Am 16. März dieses Jahres vereinbarten Bundeswirtschaftsminister und Vizekanzler Robert Habeck während eines Besuches in Oslo mit dem norwegischen Premier die Einrichtung einer Arbeitsgruppe, die herausfinden soll, welcher Bedarf an zusätzlichen Erdgaslieferungen und an blauem und grünem Wasserstoff in Deutschland besteht. Auch soll sich die Arbeitsgruppe, an der Industrievertreter beteiligt werden, mit möglichen Transportwegen von Hydrogen nach Deutschland befassen. Erste Ergebnisse sollten in einem halben Jahr vorliegen. Außerdem verabschiedeten Norwegen und Deutschland am 16. März ein Joint Statement. Darin vereinbarten beide Länder eine gemeinsame Prüfung, um einen groß angelegten Transport, auch per Pipeline, von Wasserstoff von Norwegen nach Deutschland zu ermöglichen. Dazu solle kurzfristig eine gemeinsame Machbarkeitsstudie in Auftrag gegeben werden. Für eine Übergangszeit ist auch der Einsatz von blauem Wasserstoff geplant.
Beide Länder erklären, dass, um die Umwelt- und Klimaintegrität sicherzustellen, beispielsweise die höchstmöglichen Standards für die Abscheidung und Speicherung von Kohlendioxid festgelegt werden sollen.

BusinessPortal Norwegen hat beim Bundesministerium für Wirtschaft und Klimaschutz nachgefragt, wie weit die Vorhaben und Vereinbarungen inzwischen vorangeschritten sind. Wie die Pressestelle mitteilte, erarbeiten die Regierungen Deutschlands und Norwegens derzeit gemeinsam die konkrete Projektdefinition für die vereinbarte Machbarkeitsstudie. Es wird angestrebt, die Studie noch im laufenden Jahr abzuschließen.
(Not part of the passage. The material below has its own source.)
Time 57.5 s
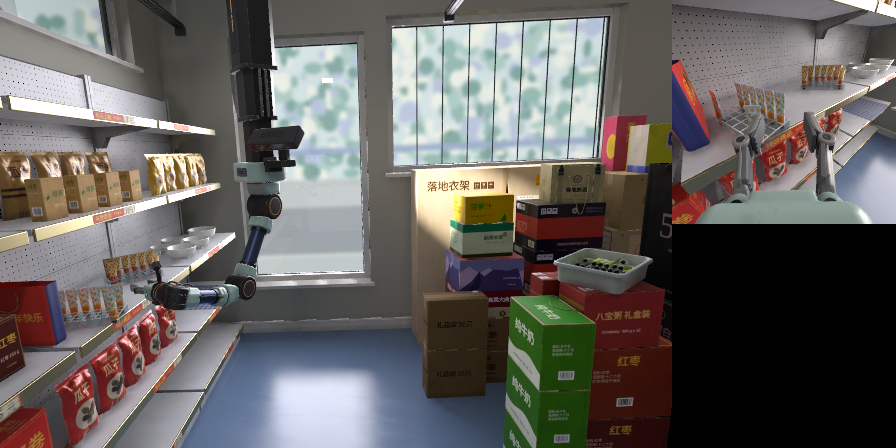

Außerdem fragte BusinessPortal Norwegen nach dem Stand des Ratifizierungsprozesses der Änderungen des Art. 6 des London Protocol, der einen Export von Kohlendioxid ins Ausland zur unterirdischen Speicherung erlaubt, sowie nach dem Stand der Erarbeitung rechtlicher Rahmenbedingungen für CCS in Deutschland. Hierzu schreibt das Ministerium:

„Die Bundesregierung prüft derzeit, inwieweit der Einsatz von CCS und CCU notwendig werden wird, um bis zum Jahr 2045 – wie im Bundesklimaschutzgesetz vorgesehen – Netto-Treibhausgas-Neutralität zu erreichen. Im Koalitionsvertrag bekennen sich die Regierungsparteien zur Notwendigkeit auch von technischen Negativemissionen und haben vereinbart, eine Langfriststrategie zum Umgang mit unvermeidbaren Restemissionen zu erarbeiten. Diese umfassen wahrscheinlich etwa fünf Prozent der gegenwärtigen Treibhausgasemissionen. Hierbei geht es vor allem um prozessbedingte Emissionen der deutschen Industrie, insbesondere der Zement- und Kalkindustrie. Diese Vorgaben aus dem Koalitionsvertrag wird das BMWK umsetzen.

Eine wichtige Grundlage hierfür bildet der Evaluationsbericht zum Kohlendioxid-Speicherungsgesetz, den die Bundesregierung bis Ende des Jahres vorlegen wird. Hierin wird untersucht, welche Anpassungen an die rechtlichen Rahmenbedingungen für den Einsatz von Technologien zur CO2-Abscheidung und -Speicherung erforderlich sind. Zudem soll identifiziert werden, welche möglichen Einsatzgebiete insbesondere im Bereich nicht vermeidbarer Emissionen aus Industrieprozessen für CCS und CCU in Frage kommen. Aufbauend darauf wird dann eine Carbon Management-Strategie entwickelt.“

Norwegen ist für Deutschland gegenwärtig der wichtigste Erdgas-Lieferant. In den ersten vier Monaten des Jahres 2022 hat Norwegen fast 15 Milliarden Kubikmeter Erdöläquivalent Erdgas nach Deutschland exportiert. Öl- und Gasunternehmen auf dem norwegischen Festlandsockel haben Wartungsarbeiten verschoben, die normalerweise im Sommer durchgeführt werden, um den hohen Produktionsstandard beizubehalten.

Außerdem liefert Norwegen Strom durch die Stromleitung NordLink nach Deutschland. Im ersten Quartal 2022 importierte Deutschland nach Angaben der Bundesnetzagentur 771,9 GWh Strom aus Wasserkraft aus Norwegen (1. Quartal 2021: 431,1 GWh), exportierte aber keinen Strom aus Windkraft nach Norwegen.